If a mediation conference does take place after a “good faith effort” is made by the mortgagee, and the parties cannot come to an agreement to renegotiate the mortgage loan so that foreclosure is avoided, the mediation coordinator must complete the certificate in Appendix C (including Attachment 1, which sets forth the factors of “good faith”). “Good Faith” is defined in the Mediation Law as the mortgagor and mortgagee dealing honestly and fairly with the mediation coordinator in an effort to determine whether or not an alternative to foreclosure is economically feasible for the mortgagor and the mortgagee. The Mediation Law provides that some or all of the following factors are evidence of good faith: (i) mortgagee provided the Mediation Notice; (ii) mortgagee designated an agent with authority to participate in the mediation conference on the mortgagee’s behalf; (iii) mortgagee made reasonable efforts to respond in a timely manner to requests from the parties; (iv) mortgagee declines to accept the mortgagor’s work-out proposal, if any, and the mortgagee provided a detailed written statement of its reasons for rejecting the proposal; (v) where mortgagee declines to accept the mortgagor’s work-out proposal, the mortgagee offered to enter into an alternative work-out/disposition resolution proposal that would result in net financial benefit to the mortgagor as compared to the terms of the mortgage. It is important to note that the Mediation Law does not require that all five good faith factors must exist to evidence the mortgagee has acted in good faith, but that “some or all” of the five factors may be checked off in Attachment 1 of the certificate to evidence good faith.

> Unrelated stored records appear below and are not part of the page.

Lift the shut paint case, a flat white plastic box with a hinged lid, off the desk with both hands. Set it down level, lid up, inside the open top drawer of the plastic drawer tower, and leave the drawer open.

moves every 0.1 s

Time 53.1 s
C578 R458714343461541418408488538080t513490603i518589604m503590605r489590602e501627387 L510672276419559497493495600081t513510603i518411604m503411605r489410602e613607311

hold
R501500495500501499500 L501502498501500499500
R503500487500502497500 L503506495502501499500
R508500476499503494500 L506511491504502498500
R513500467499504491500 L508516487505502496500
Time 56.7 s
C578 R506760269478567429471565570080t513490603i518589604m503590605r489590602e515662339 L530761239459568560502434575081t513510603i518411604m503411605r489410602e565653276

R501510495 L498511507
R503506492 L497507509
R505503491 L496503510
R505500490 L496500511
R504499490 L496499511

Limitation on How Many Times a Mortgagor is Entitled to Mediation
If the mortgagee and mortgagor are able to reach an agreement to renegotiate the terms of the mortgage so that foreclosure is avoided, the agreement must be reduced to writing and signed by both parties. If such a written agreement is entered, and if the mortgagor fails to comply with the terms of the agreement, the Mediation Law shall not apply to any foreclosure initiated within 12 months of the execution date of the written agreement. A foreclosing mortgagee must include these factors in the foreclosure affidavit that will be recorded with the foreclosure deed so that its right to proceed to foreclosure has been established.

Summary

A copy of the Mediation Law can be found here, while the proposed changes to Banking Regulation 5 can be found here. Parties can utilize the guidance and forms in proposed Banking Regulation 5 because it has been released as an “emergency” regulation, but they should be aware that the regulation and forms may change after the September 23, 2013 hearing. The forms that are needed for issuing Mediation Notices and completing the necessary certificates and affidavits of exemption can be found in the linked regulation document. Note that the proposed regulation contains mention of two different effective dates for the Mediation Law (September 12, 2013 and September 14, 2013). It is recommended that mortgagees utilize September 12, 2013 as the effective date until that discrepancy is resolved in the final changes to Banking Regulation 5.